Resources mirror field realities: vehicles for rural traversal in dispersed Virgin Islands farms, durable materials resistant to humidity, and software for tracking attendance across Georgia counties. Budgeting follows allowable costs under 2 CFR Part 200, the Uniform Guidance standardizing federal grant procurement and financial management. Operations trap arises from underestimating travelrural distances inflate expenses, requiring prior route mapping.
Distinguishing SARE from direct aid like Pell Federal Grant or FSEOG Grant, which target individual enrollment, education operations fund collective training rather than grants for college tuition. Similarly, while graduate studies scholarships and graduate education scholarships support advanced degrees, SARE emphasizes practitioner upskilling. SEOG Grant and federal SEOG Grant operate via institutions for need-based aid, contrasting SARE's project-specific outreach.
Risk Management and Performance Measurement in Education Operations
Risks loom in eligibility: proposals weak on operational detaile.g., vague dissemination plansface rejection, as reviewers seek evidence of reach like past workshop metrics. Compliance traps include misclassifying outreach as research costs, violating 2 CFR Part 200 segregation rules, or neglecting accessibility for diverse participants. What is NOT funded: standalone scholarships resembling study abroad scholarships, administrative overhead beyond 15-20%, or activities outside sustainable agriculture themes. Barriers hit smaller operators lacking grant management systems, compounded by competition from established extensions.
Measurement hinges on outcomes proving knowledge transfer and behavior change. Required KPIs encompass participant numbers (target 200+ per project), pre/post-test score improvements indicating comprehension, and adoption rates (e.g., 30% of attendees implementing a practice within a year).
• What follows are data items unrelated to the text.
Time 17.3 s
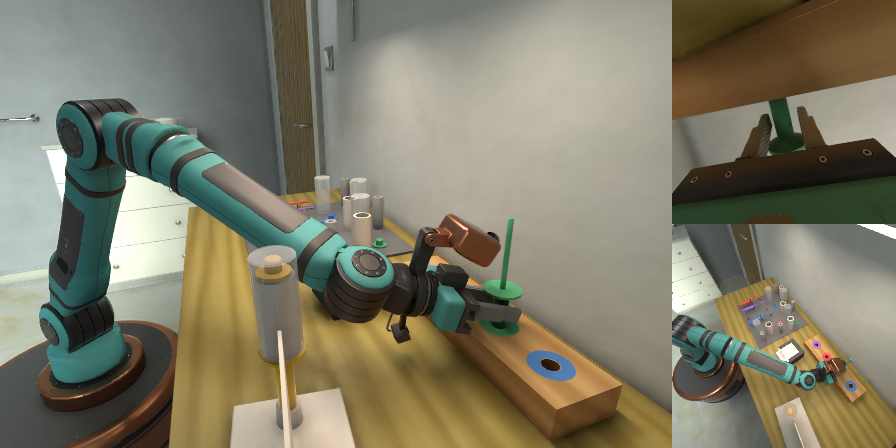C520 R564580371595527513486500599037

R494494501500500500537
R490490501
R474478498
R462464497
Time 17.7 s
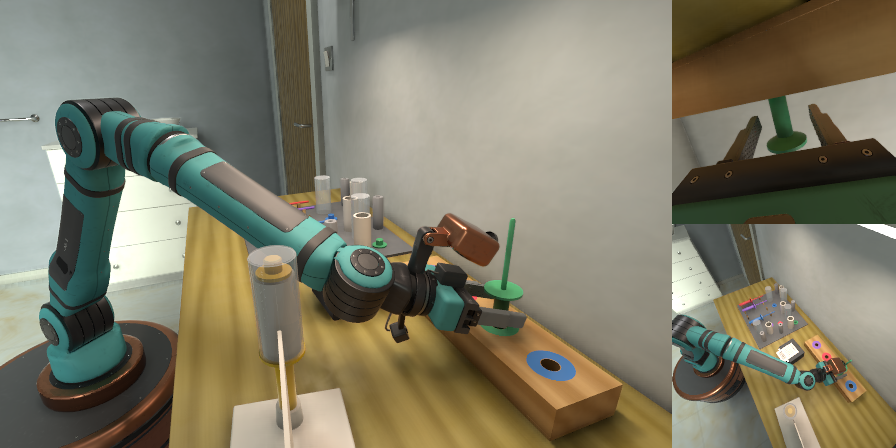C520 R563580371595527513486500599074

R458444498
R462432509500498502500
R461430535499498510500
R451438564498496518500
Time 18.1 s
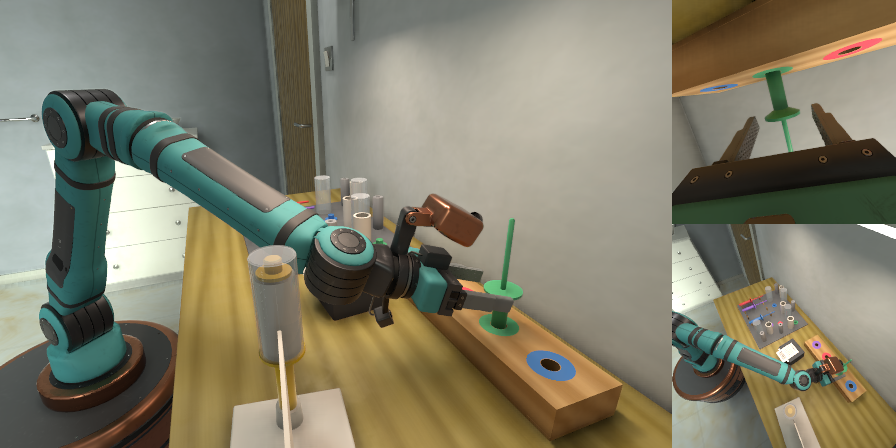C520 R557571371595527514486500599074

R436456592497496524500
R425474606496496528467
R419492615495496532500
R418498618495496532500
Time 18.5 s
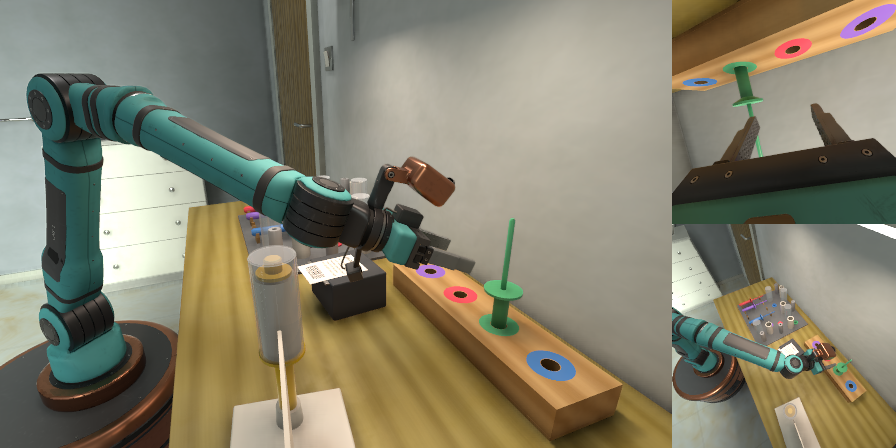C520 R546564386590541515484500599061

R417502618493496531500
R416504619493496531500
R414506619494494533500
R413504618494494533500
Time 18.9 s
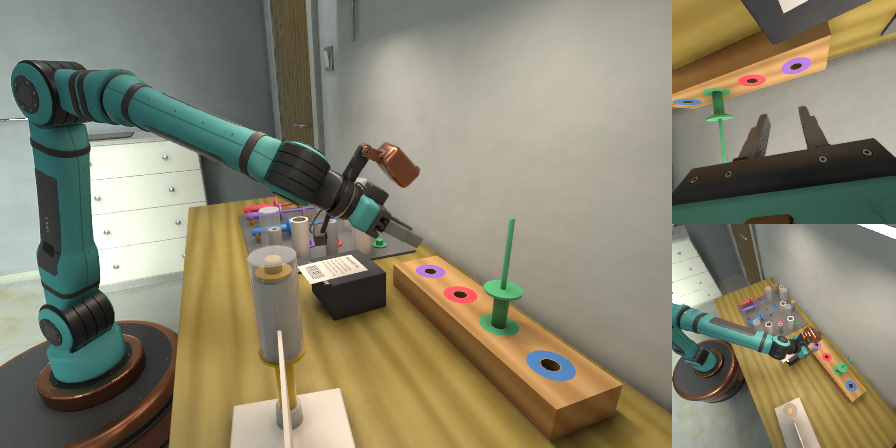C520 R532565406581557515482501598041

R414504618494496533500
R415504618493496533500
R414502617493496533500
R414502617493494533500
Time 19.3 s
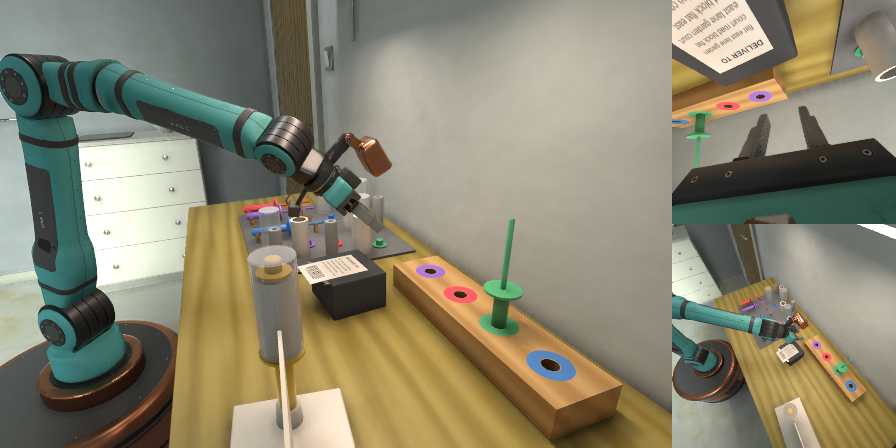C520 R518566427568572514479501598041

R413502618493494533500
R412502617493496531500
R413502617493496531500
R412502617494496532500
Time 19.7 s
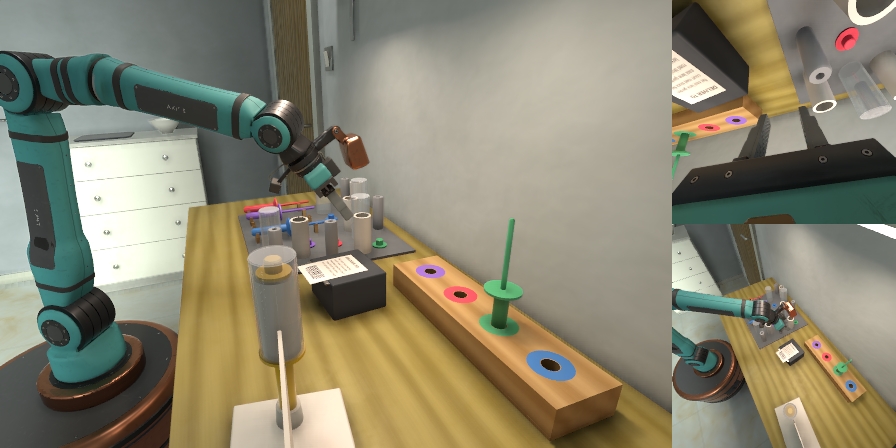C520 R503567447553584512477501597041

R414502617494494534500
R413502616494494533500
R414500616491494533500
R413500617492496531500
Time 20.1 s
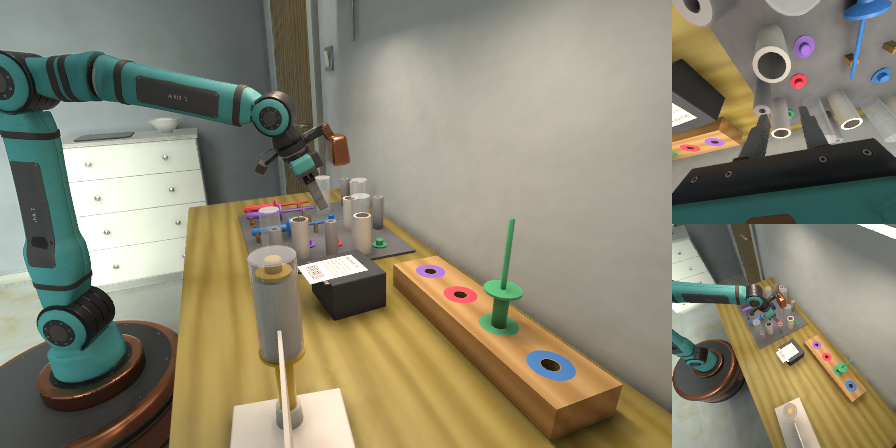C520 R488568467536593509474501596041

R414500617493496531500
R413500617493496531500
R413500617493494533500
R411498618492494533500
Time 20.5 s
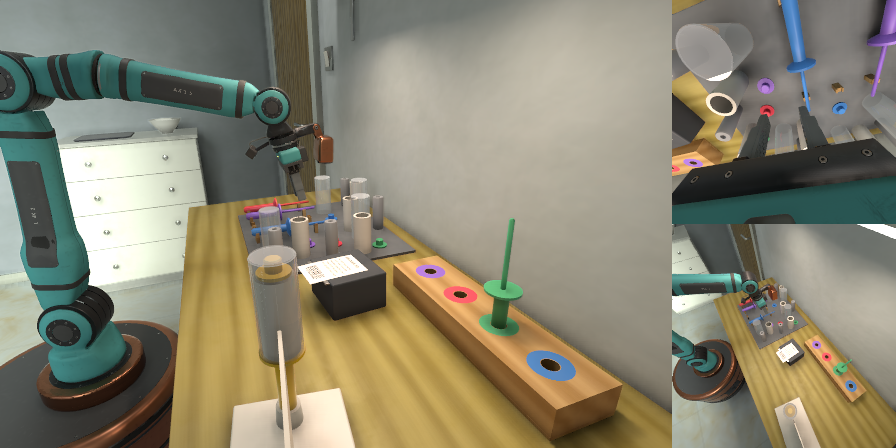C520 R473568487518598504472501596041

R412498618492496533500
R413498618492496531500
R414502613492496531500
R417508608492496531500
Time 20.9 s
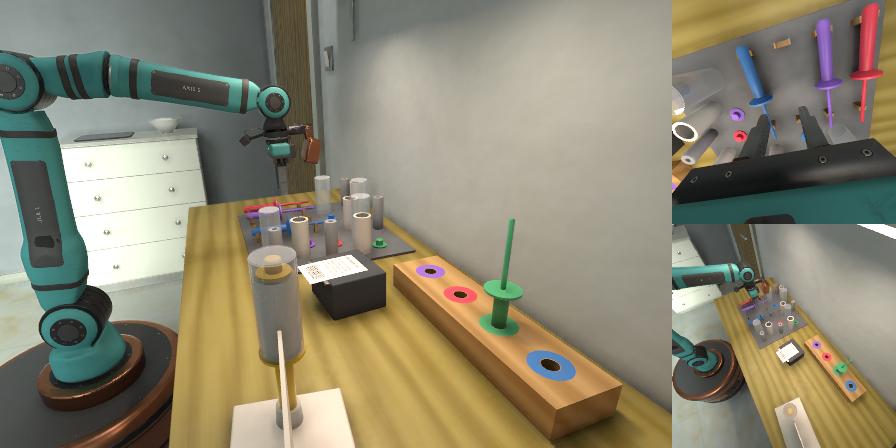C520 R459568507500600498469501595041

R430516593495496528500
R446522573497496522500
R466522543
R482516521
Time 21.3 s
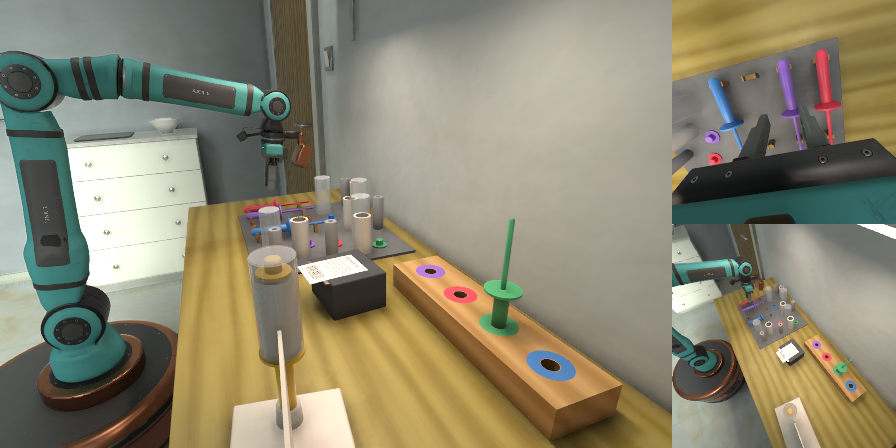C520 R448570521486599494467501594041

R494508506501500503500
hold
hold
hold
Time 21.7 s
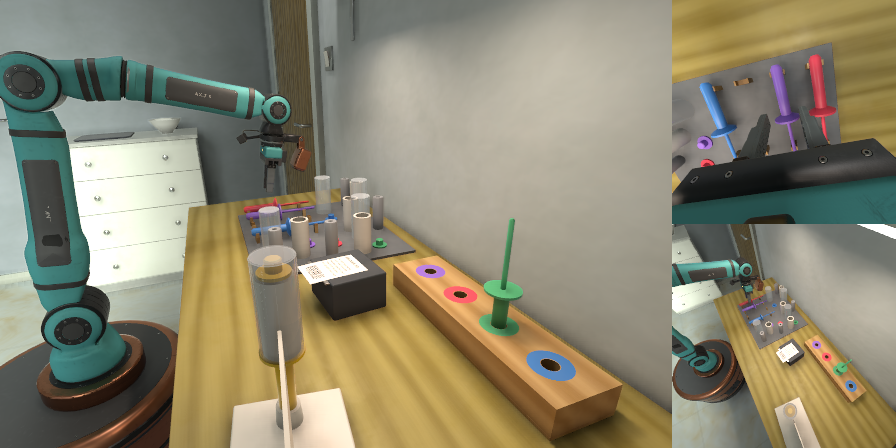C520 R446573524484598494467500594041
Reporting mandates quarterly progress via SARE portals, detailing milestones like sessions held, plus a final report linking outputs to impacts such as reduced input use. Tools include logic models mapping activities to long-term regional benefits, ensuring accountability.
Operational resilience demands contingency planning, such as backup virtual formats for weather disruptions, to meet these benchmarks.
Q: How does the operational workflow for education applicants differ from higher-education focused ones? A: Education operations prioritize hands-on farmer training aligned with growing seasons, unlike higher-education subdomains emphasizing classroom curricula or graduate studies scholarships, focusing instead on immediate field application without degree credits.
Q: What specific staffing licensing applies to education delivery under SARE? A: Teams require specialists like Certified Crop Advisers for technical content, distinct from general teaching credentials; this ensures credibility in topics like pest management, unlike administrative roles in FSEOG grant or SEOG grant processing.
Q: Can SARE education operations fund elements like Pell Federal Grant equivalents or study abroad scholarships? A: No, funds support outreach logistics and materials, not direct student aid like Pell Federal Grant, federal supplemental education opportunity grants, or study abroad scholarships; distinguish by budgeting under 2 CFR Part 200 for group events only.